Uma colher de chá pra ele - Armando Liguori Júnior




| uma colher de chá pra ele - 04 |


" (...) Eu sinto e vivo com a poesia e pela poesia."


Armando Liguori Junior

TODO MUNDO LÊ POESIA

O deputado leu um poema.
Não entendeu, e ainda achou despudorado.
Disse preferir os clássicos
(Na certa lê Castro Alves, todas as noites, antes de dormir)
O vereador leu um poema
Não entendeu, e ainda achou inverossímil.
O prefeito leu um poema
E achou precário, mesmo sem entender lá muito bem.
O juiz não leu um poema.
Disse que prefere biografias
Mesmo não lembrando a última que tenha lido
O presidente perguntou
Se esses poetas não tem coisa mais útil pra fazer
Que o Brasil ganharia mais se eles trabalhassem um pouco
O trabalhador não tem tempo para fazer nem para ler poemas
Mas se tivesse entenderia que poesia não é coisa só de se entender.
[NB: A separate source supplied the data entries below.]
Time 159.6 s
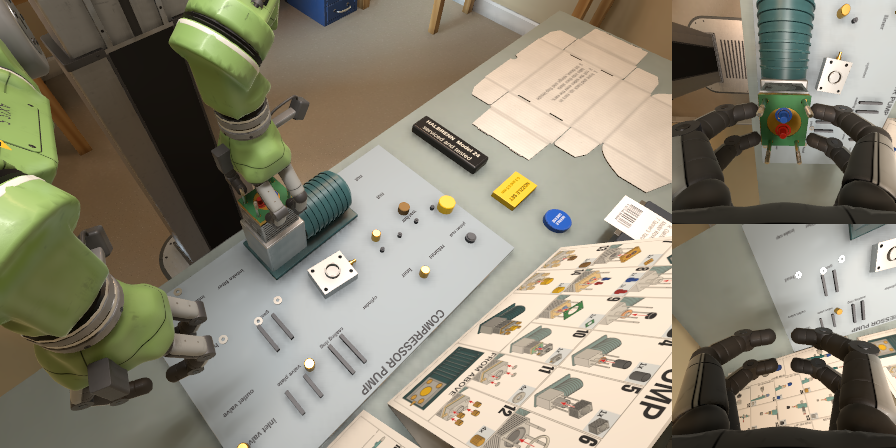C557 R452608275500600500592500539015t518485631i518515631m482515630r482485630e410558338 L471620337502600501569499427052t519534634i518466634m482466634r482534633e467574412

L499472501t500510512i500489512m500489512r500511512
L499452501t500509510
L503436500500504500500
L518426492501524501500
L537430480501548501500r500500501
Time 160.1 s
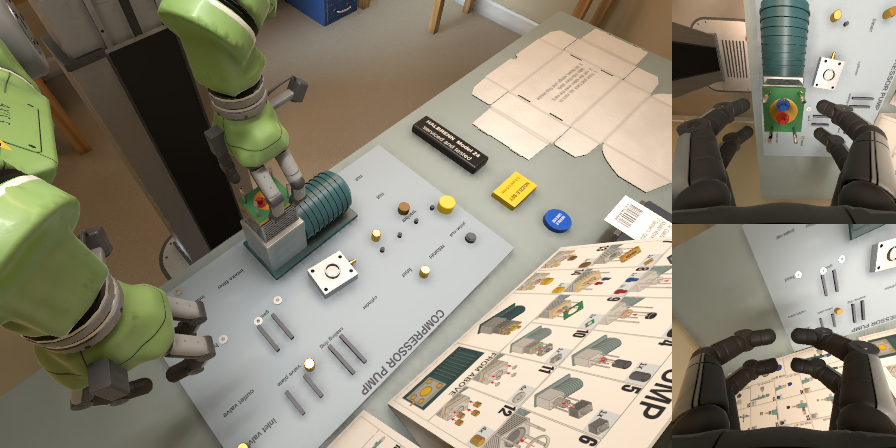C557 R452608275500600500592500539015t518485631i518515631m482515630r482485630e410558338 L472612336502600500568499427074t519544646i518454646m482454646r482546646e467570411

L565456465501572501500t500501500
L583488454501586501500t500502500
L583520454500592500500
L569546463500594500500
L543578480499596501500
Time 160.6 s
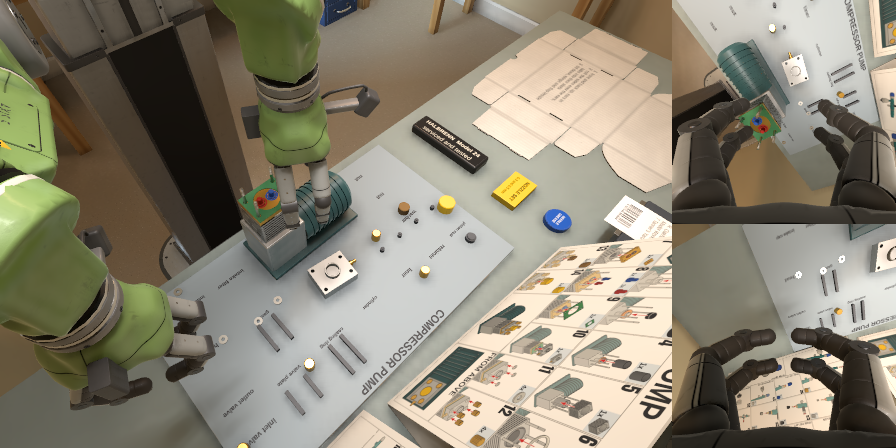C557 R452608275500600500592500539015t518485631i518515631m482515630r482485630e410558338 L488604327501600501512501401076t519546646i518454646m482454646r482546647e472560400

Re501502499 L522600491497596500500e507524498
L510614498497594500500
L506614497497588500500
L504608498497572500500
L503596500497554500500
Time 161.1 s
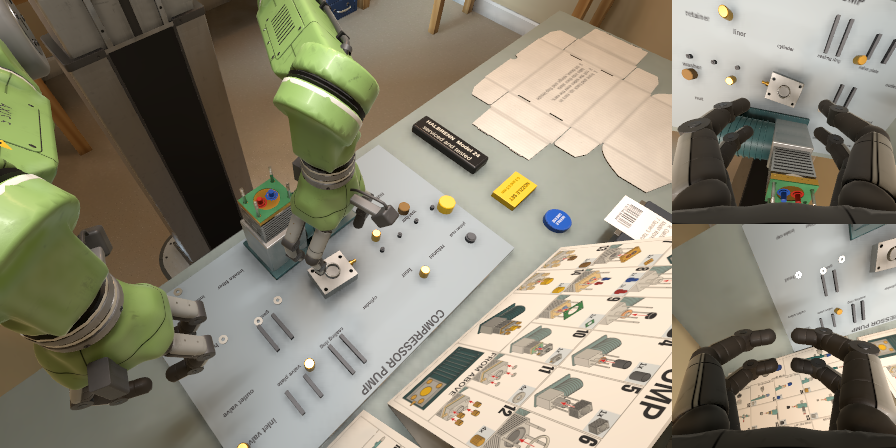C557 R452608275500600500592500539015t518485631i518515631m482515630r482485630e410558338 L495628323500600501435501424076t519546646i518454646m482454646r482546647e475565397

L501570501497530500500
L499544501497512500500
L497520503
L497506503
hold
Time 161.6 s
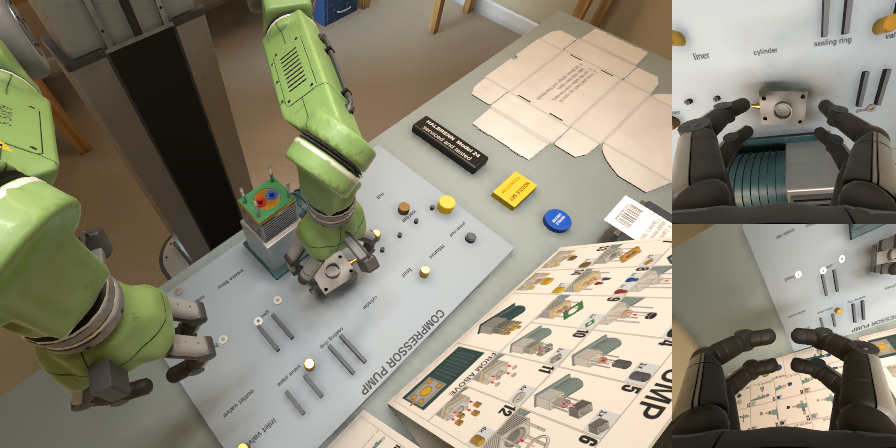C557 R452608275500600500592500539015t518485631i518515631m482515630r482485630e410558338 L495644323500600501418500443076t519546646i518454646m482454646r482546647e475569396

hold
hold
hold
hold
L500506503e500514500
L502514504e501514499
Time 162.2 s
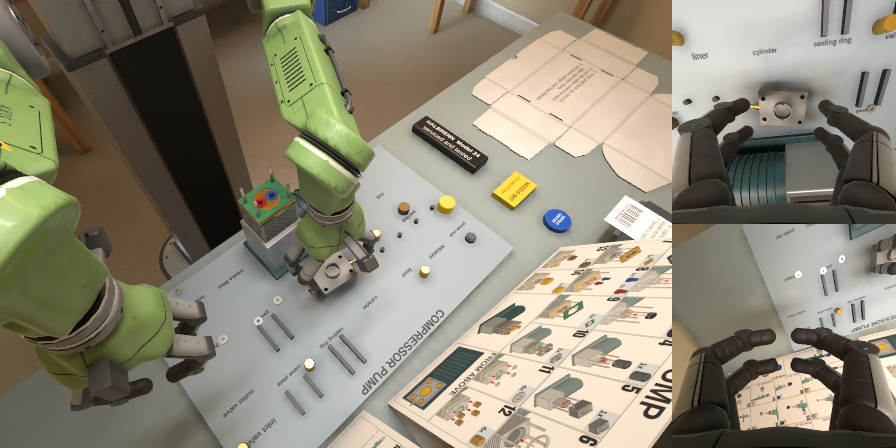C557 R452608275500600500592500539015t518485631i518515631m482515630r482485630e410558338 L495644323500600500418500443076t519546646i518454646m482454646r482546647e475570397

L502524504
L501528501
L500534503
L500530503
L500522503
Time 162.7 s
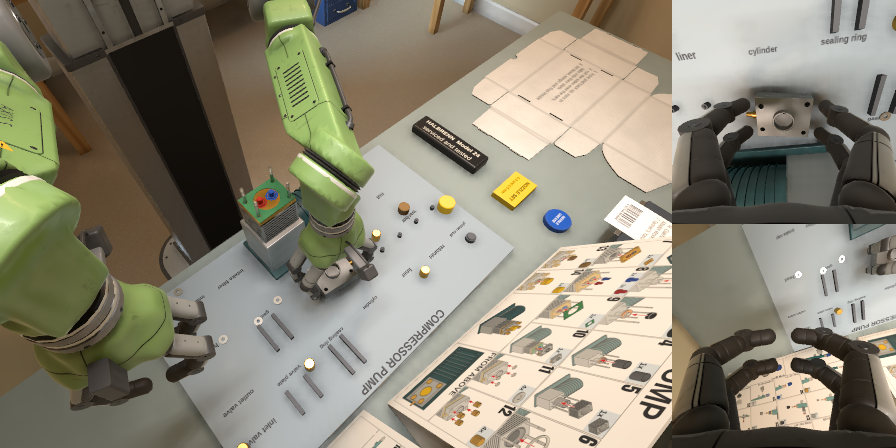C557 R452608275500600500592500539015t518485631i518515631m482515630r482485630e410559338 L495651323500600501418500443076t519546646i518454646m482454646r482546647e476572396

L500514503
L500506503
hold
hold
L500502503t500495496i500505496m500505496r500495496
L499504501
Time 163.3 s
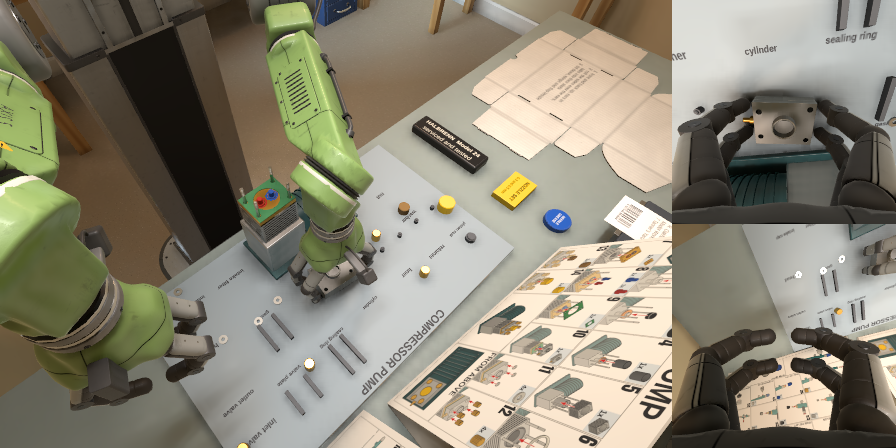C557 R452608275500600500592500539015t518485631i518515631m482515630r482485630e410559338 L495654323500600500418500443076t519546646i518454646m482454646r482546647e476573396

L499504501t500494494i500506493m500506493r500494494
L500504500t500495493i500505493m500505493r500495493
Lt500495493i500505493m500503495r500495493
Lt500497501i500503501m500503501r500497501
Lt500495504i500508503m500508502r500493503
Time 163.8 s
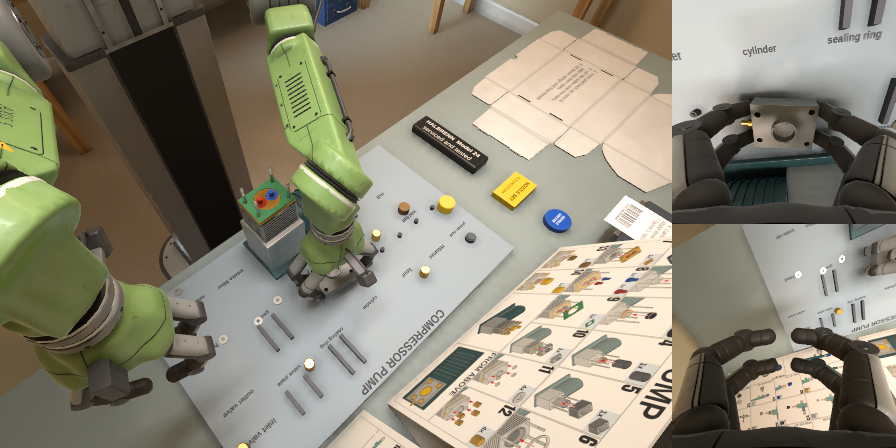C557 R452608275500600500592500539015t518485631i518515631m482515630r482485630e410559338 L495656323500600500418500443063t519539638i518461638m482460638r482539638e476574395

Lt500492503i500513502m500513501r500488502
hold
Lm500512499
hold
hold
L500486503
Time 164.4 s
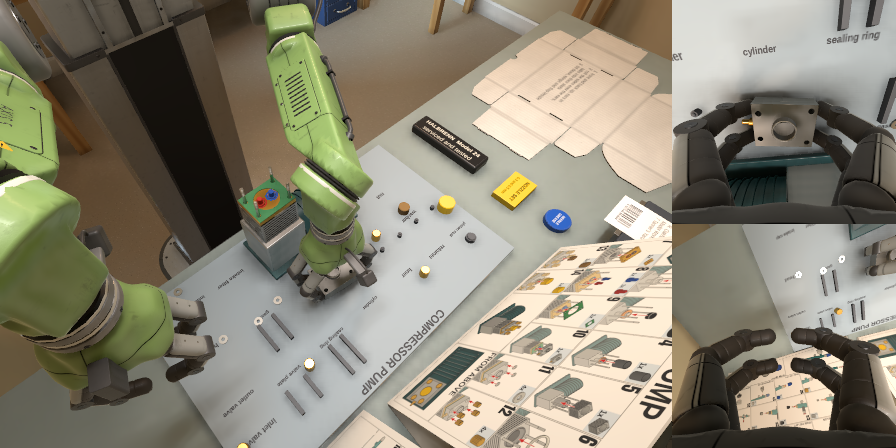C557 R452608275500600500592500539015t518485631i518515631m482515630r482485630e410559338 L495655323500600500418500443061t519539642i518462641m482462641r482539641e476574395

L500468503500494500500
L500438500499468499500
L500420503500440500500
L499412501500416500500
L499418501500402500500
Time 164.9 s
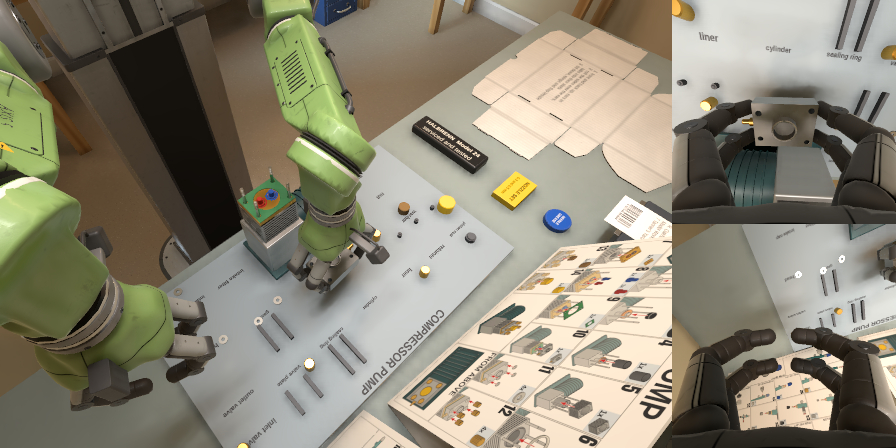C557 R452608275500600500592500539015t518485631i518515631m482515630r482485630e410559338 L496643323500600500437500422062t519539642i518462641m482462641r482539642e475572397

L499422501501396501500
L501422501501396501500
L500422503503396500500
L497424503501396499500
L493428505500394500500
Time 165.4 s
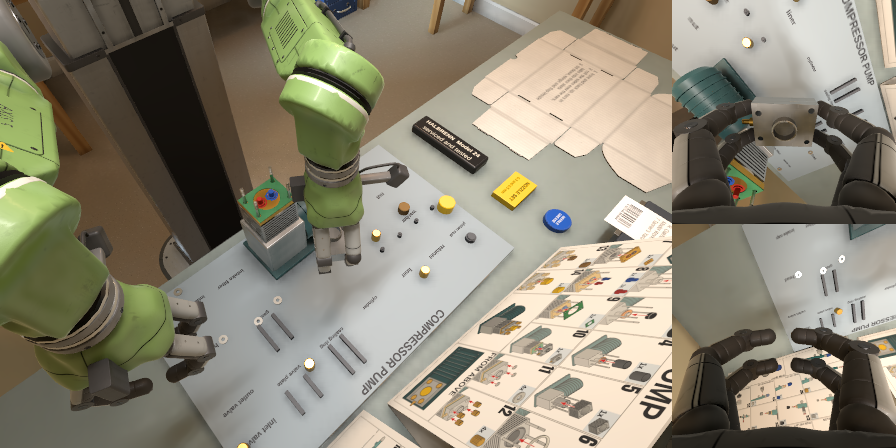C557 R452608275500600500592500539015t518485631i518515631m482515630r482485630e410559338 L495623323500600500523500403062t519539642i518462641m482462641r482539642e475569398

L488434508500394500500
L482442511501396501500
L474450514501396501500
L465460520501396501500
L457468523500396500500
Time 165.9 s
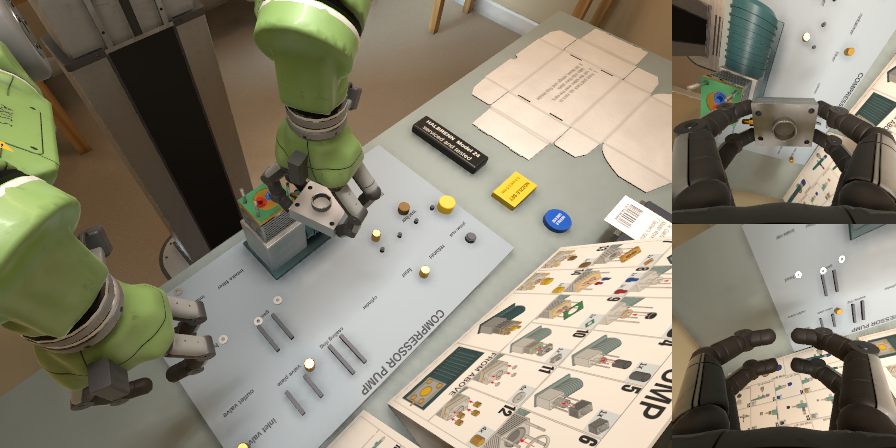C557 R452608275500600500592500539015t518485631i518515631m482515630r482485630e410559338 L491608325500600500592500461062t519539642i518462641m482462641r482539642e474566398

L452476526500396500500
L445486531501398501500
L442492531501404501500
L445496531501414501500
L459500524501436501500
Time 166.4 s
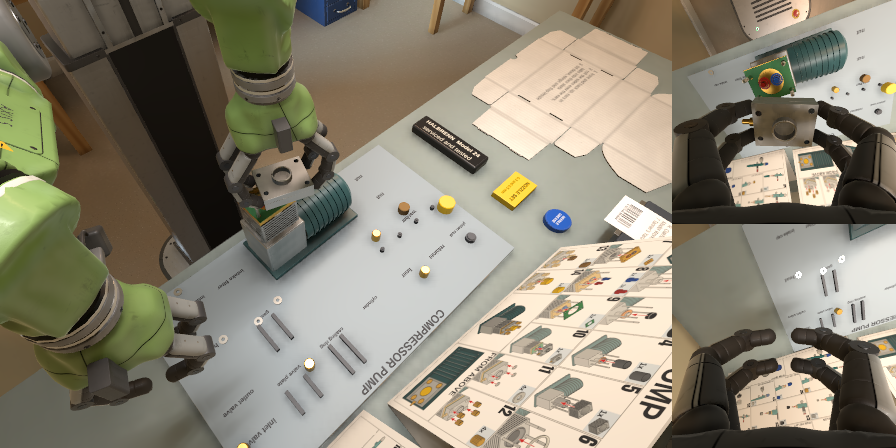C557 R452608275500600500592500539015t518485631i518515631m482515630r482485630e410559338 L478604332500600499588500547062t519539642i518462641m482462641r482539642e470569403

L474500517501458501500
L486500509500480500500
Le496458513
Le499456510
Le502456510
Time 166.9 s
É mais.


FERIDA


A ferida seca confere à pele

Uma camada frágil
Gelo fino, vidro de sangue.
A dor úmida e fresca
Já não persiste
Mas está lá sob a casca
Um faro mais apurado
Sentirá sua presença
Fera enjaulada
Só esperando que a pele se rasgue
Para rugir sua carne



DAS PALAVRAS QUE GOSTO: ESPAÇO.

Gosto, por que espaço dá
Para percorrer a passadas
Por que pode ser no céu e além...
E também num poço ou dentro de alguém.
Gosto por que contém
Qualquer coisa e
Toda espécie de gente.
Por que sempre
Dá para encontrar o seu
Ou simplesmente criá-lo.
Como fiz deste intervalo
Um espaço para espichar palavras.



EMA EMA EMA
Rima fácil também é poema
Pega um tema qualquer
Põe teu barco na página e rema
Se a corrente estiver contra
E o poema não fluir
Faça como peixe na Piracema.
Se entre um verso e outro
Pintar dilema, sem problema.
Sintoniza tua antena
E veja por aí o que vale a pena (e tudo vale)
Não importa de onde venha o sinal:
Viena, Ipanema, Moema,
Itapema ou Barbacena.
O que não falta é tema
Fala de amor ou desamor
Esses nunca saem de moda
Vida, tempo, morte e saudade
São para a poesia como um ecossistema.
Sexo dá bons poemas
Não te critica, não te condena.
Toda mente é obscena.
Se quiser protestar
Contra o sistema
Usar palavras
Contra algemas
Faz sem pena
Quer blasfemar
Blasfema
Deus, fé, razão
Ciência e o diabo
Dão esquema
Rio, mar, natureza em geral
Ema ema ema também
Deixe pra lá teorias e teoremas
Faz o que coração manda,
Quer dizer, ordena
Mesmo com safena.
Só não faça cena!!!!
Brincadeirinha, faça sim.
Faça o que der na telha:
Poesia terrena
Subterrânea
Ou extraterrena
Nenhuma poesia
Aliena
Poesia é sempre plena
Nunca, pequena.


VOLTA E MEIA

Volta e meia
A vida
Em mim
Tateia
O que está
Por vir.
Na sua
Roda
Fia e
Desfia
O próximo
Desvio.
Não teço
Teias.
Produzir
Fios não
Está em
Minhas
Veias.
Ainda
Assim
Aceito o
Desafio de,
Quando
A roca esticar
Ou o tear
Desenhar
Suas tramas,
Não me
Partir.
Já que
Volta e meia
A vida em
Mim tece
A teia do
Meu porvir.



Fotografias por Marcelo Sena (série gotas) e uma aranha.

***

Armando Liguori Junior nasceu em 12 de dezembro de 1964, em São Paulo. Formado em jornalismo pela PUC-SP, e artes cênicas pelo Teatro-Escola Célia Helena.
Trabalha como redator, roteirista e ator em eventos e vídeos corporativos.
Tem três livros publicados; dois de poemas: A POESIA ESTÁ EM TUDO – Editora PATUÁ 2020, TERRITÓRIOS – Editora SCORTECCI 2009 e um de dramaturgia: TEXTOS CURTOS PARA TEATRO E CINEMA (2017) – GIOSTRI Editora.
Participou da antologia RUINAS, também pela editora PATUÁ, em 2020.
Escreveu, adaptou e atuou em diversos espetáculos da CIA OS TIOS (da qual é um dos fundadores), entre eles: DENTRO DO BOSQUE do filme Rashomon de Kurosawa e MATTEO PERDEU O EMPREGO, do livro de Gonçalo M. Tavares.
Atualmente mantém um canal no YouTube (com o nome Armando Liguori), dedicado a leitura poética de diversos autores brasileiros e estrangeiros.